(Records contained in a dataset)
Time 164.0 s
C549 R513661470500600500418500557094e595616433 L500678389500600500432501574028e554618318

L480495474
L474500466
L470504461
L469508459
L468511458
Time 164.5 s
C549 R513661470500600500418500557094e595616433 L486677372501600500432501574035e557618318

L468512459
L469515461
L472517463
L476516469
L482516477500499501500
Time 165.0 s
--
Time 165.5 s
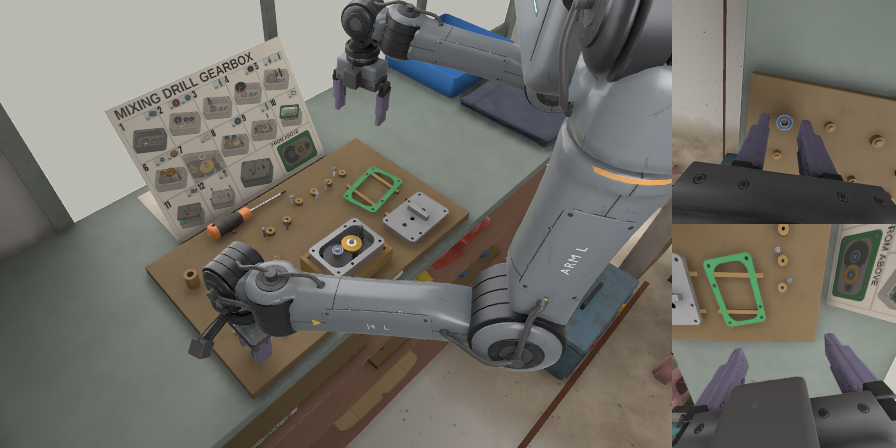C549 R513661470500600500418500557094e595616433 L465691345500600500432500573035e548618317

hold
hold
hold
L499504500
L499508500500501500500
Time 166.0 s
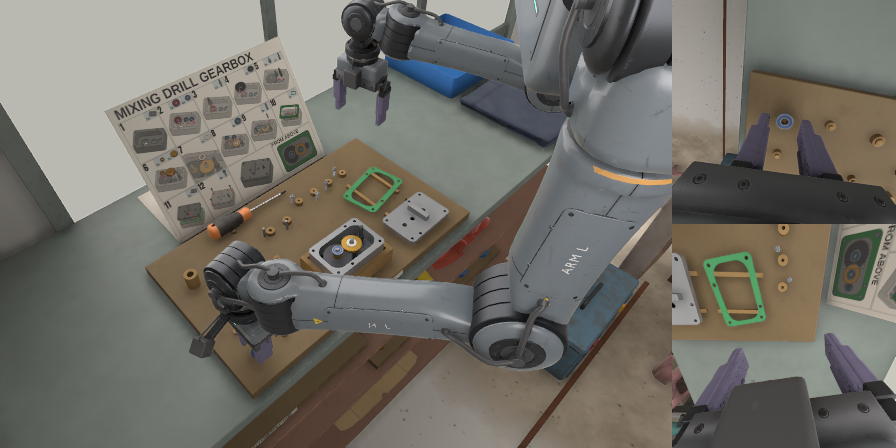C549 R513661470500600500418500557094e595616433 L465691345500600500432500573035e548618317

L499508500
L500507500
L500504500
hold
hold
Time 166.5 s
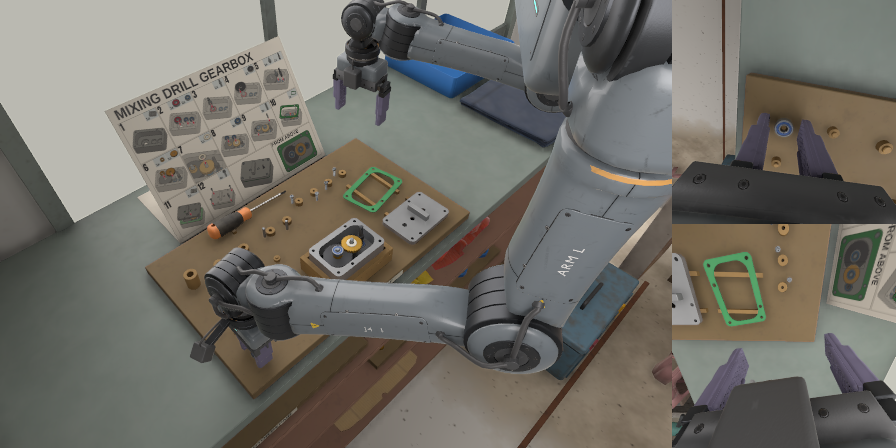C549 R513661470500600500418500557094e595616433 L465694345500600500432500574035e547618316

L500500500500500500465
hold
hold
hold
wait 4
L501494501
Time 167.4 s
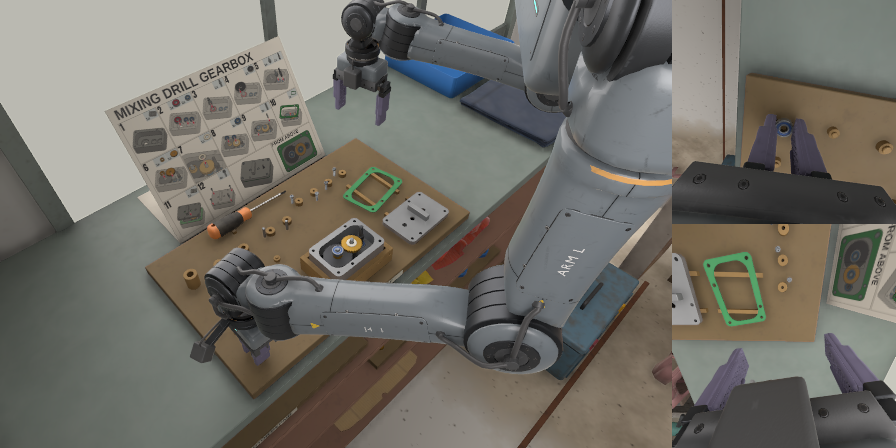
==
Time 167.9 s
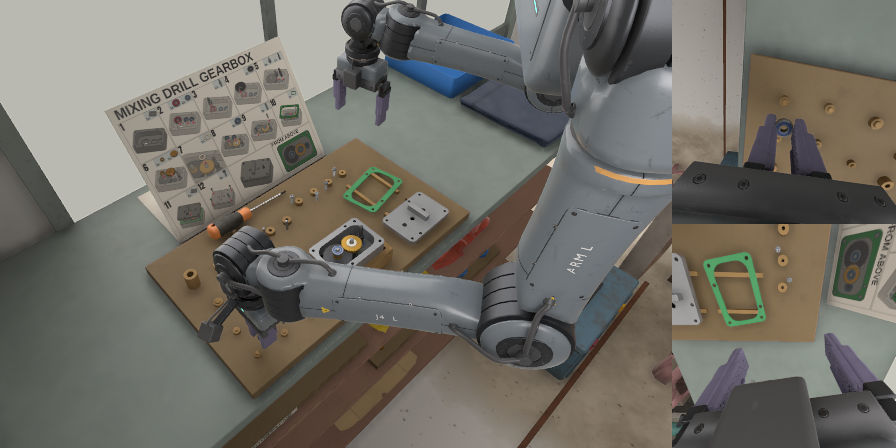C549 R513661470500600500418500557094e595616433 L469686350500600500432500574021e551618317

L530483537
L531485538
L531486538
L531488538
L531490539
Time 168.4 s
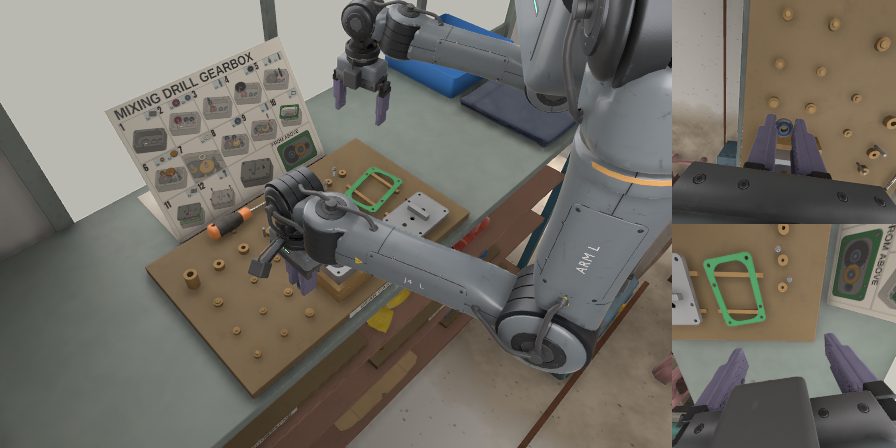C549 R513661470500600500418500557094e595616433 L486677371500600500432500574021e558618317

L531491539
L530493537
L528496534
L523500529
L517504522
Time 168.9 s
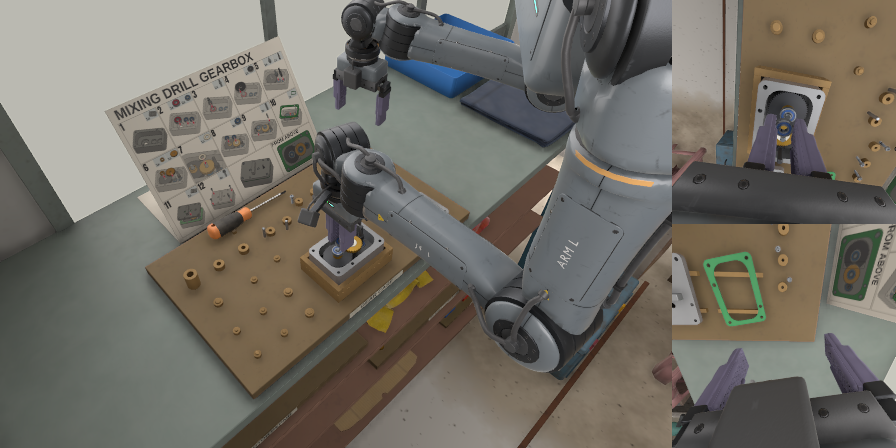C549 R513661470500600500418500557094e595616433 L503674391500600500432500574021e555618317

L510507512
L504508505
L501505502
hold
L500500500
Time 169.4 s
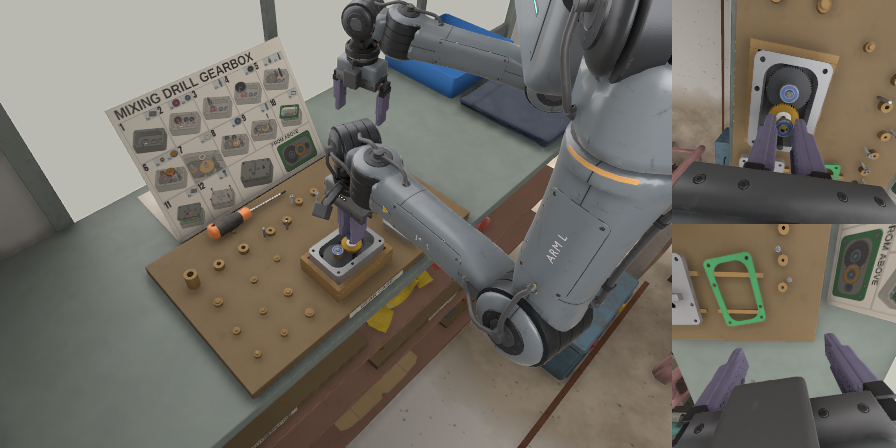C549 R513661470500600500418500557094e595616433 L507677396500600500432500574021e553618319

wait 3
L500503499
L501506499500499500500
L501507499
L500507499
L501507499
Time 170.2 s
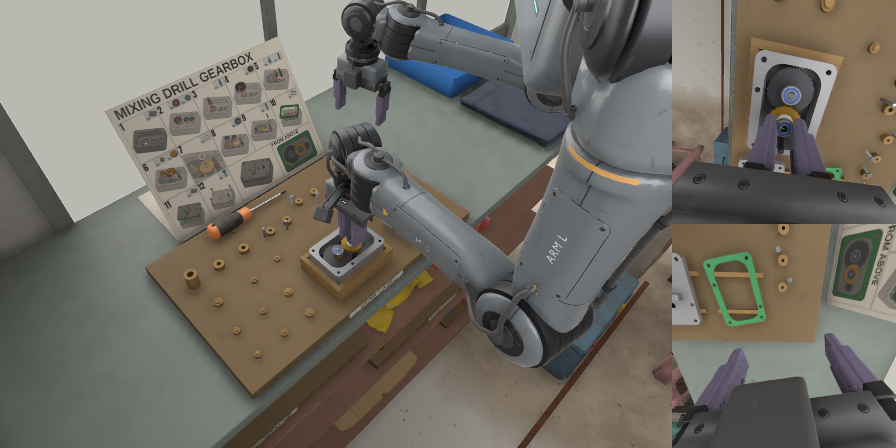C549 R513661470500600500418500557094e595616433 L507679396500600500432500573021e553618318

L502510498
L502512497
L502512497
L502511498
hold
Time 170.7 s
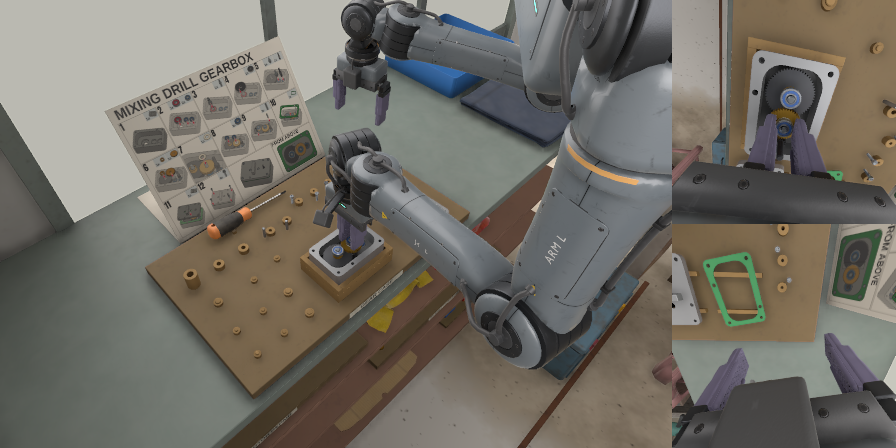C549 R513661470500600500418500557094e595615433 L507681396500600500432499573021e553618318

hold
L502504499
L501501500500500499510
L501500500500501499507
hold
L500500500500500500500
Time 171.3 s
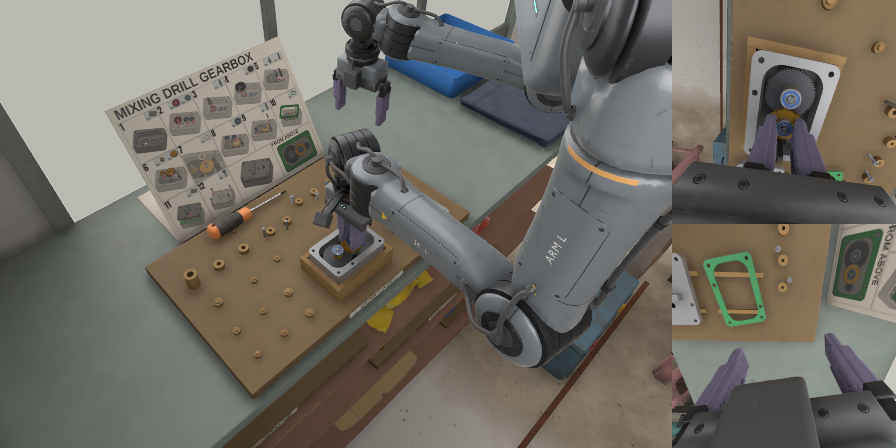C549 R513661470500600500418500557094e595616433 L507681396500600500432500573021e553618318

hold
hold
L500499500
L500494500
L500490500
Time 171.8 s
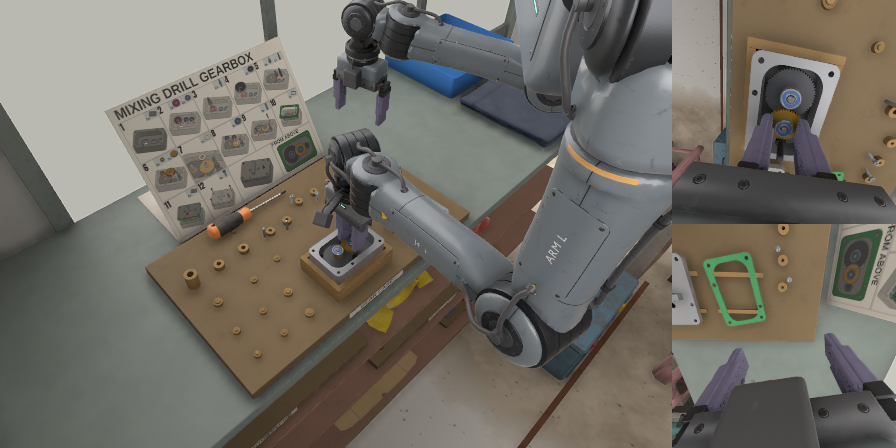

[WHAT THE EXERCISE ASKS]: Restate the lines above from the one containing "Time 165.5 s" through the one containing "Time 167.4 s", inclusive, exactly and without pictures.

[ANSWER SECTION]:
Time 165.5 s
C549 R513661470500600500418500557094e595616433 L465691345500600500432500573035e548618317

hold
hold
hold
L499504500
L499508500500501500500
Time 166.0 s
C549 R513661470500600500418500557094e595616433 L465691345500600500432500573035e548618317

L499508500
L500507500
L500504500
hold
hold
Time 166.5 s
C549 R513661470500600500418500557094e595616433 L465694345500600500432500574035e547618316

L500500500500500500465
hold
hold
hold
wait 4
L501494501
Time 167.4 s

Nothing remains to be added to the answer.